We forgot to reset the global data state, and other tests which expect the global data to be unmasked will fail. In this case, the best practice is to reset any global/shared data element back to its default or previous state. You should do this in a finally {} block to avoid the risk of skipping the reset if some assertion fails or another exception occurs.

@Test
public void testAnonymizeUser2() {
    boolean isDataMasked = getGlobalValue(Globals.MASK_USER_DATA);
    try {
        setGlobalValue(Globals.MASK_USER_DATA, true);
        User user = getUser(1);

        assertFalse(user.getPrintableName().contains("John"));
        assertTrue(user.getPrintableName().contains("****"));
        //don’t reset here, as assertion above may fail, and prevent calling of lines after 
    } finally {
        //even if test fails, we will reset variable to previous state
        setGlobalValue(Globals.MASK_USER_DATA, isDataMasked);
    }
}

As a good alternative, test frameworks offer support to run methods to set up before and clean up after a set of unit tests. This facilitates the orchestration of dependencies and sharing them across multiple tests at the method, class, or test suite level (e.g., JUnit provides @before/@after annotations).

Timing

Another reason for unit tests to fail occasionally may be due to failed assumptions around timing or time of day. For example, your code changes and tests are passing successfully. But the next day, the testing report from the nightly runs says that it fails. Consider this logic:

public void processNewOrder(Order order) {
    if(isWorkingHours()){
        send(order);
        archive(order);
    } else {
        waitForNextWorkingDay(order);
    }
}

The functionality we are testing above triggers different workflows for different times of day, maybe even days of the week, etc. These problems may occur on weekends, public holidays, the beginning/end of the month, daylight saving time, etc.

In this case, a good practice is to force the desired date and time as part of the test dependencies set-up. And then exercise all branching possibilities so that it covers all workflows.

External Dependencies

Tests may sometimes fail when it depends on an external service that is unreliable or not available. But this usually occurs in the development of integration tests. A good practice to test external dependencies in a unit test would be to provide a mock for the service, so there is no external dependency to fail.

Concurrency Issues

Concurrency can also be an issue. Tests that utilize multiple threads, or async processing, in parallel or random/undefined order while processing some shared data may lead to an inconsistent state.

As a good practice, proper thread safety must be implemented anytime multi-threading is utilized in the application or tests. And the thread safety should also be validated/tested (via unit tests) to ensure a consistent state remains even under high load.

Other causes

Less likely, but still worth mentioning, are those edge cases when there is a difference between two systems that execute the tests. For example, there may be differences between running locally on your dev workstation vs. automated execution in the build pipeline.

There may be slight differences between OS versions, OS settings, environment variables, text encodings, test library versions, or coding language versions which can lead to different unexpected outcomes.

Troubleshooting & Best practices

In all of the above and other cases not described here, determining the root causes for unstable testing code can be tricky and sometimes complex.

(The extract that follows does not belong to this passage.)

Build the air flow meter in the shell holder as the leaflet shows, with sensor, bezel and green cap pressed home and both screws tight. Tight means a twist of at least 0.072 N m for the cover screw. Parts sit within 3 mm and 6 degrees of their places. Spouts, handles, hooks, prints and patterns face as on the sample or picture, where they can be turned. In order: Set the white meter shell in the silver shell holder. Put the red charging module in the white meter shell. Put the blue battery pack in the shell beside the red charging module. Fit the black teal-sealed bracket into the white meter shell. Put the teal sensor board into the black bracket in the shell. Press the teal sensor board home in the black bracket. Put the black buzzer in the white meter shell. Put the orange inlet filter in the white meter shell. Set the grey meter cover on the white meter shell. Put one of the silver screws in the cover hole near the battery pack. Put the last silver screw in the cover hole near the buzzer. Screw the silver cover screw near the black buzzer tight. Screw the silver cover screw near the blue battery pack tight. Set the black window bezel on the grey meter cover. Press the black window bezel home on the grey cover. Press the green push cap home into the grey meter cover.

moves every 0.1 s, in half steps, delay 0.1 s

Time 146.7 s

To identify the root causes, it's usually helpful to gather data from many different runs -- looking for patterns in behavior, comparing the logs, and comparing the inputs, outputs, and prerequisites.

In conclusion, the best advice we can provide is "don't leave your unstable test as-is and don't lazily disable them." It is best to investigate them immediately and follow up with fixes and any other technical debt clean-up you find. The time invested in resolving them will pay dividends in the future because unreliable tests slow down the development process, bring noise and confusion into the team, and continue to cause (false) alarms.

And, ultimately an unexpectedly failing test has accomplished its original goal – highlighting a weakness in the code base so that it can be more resilient!